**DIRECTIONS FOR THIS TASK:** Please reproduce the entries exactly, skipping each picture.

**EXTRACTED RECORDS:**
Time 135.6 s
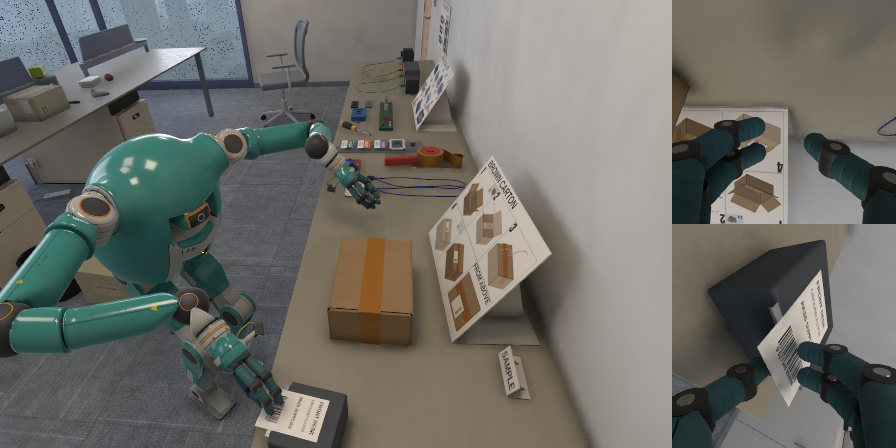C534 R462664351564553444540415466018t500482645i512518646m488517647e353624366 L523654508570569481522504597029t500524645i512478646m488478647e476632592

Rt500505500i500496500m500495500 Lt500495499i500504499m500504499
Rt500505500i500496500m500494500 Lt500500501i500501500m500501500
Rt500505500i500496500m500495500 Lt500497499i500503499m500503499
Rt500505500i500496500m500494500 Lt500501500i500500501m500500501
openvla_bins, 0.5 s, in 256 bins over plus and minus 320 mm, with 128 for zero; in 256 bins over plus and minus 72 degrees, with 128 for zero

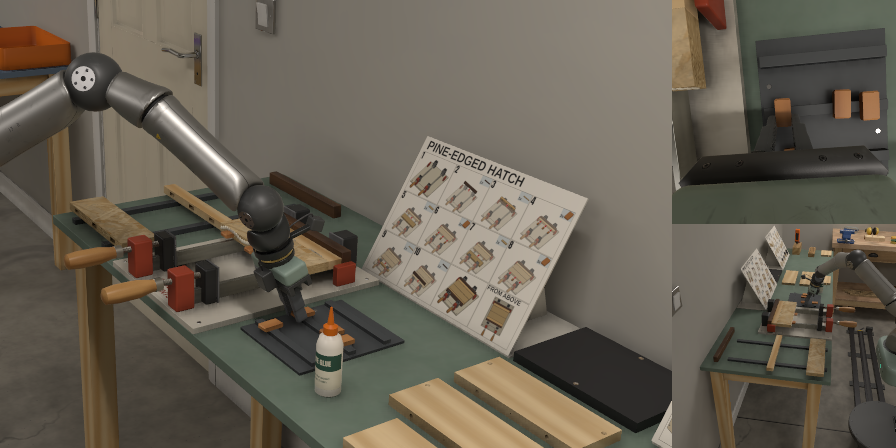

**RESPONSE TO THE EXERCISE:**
Time 135.6 s
C534 R462664351564553444540415466018t500482645i512518646m488517647e353624366 L523654508570569481522504597029t500524645i512478646m488478647e476632592

Rt500505500i500496500m500495500 Lt500495499i500504499m500504499
Rt500505500i500496500m500494500 Lt500500501i500501500m500501500
Rt500505500i500496500m500495500 Lt500497499i500503499m500503499
Rt500505500i500496500m500494500 Lt500501500i500500501m500500501
openvla_bins, 0.5 s, in 256 bins over plus and minus 320 mm, with 128 for zero; in 256 bins over plus and minus 72 degrees, with 128 for zero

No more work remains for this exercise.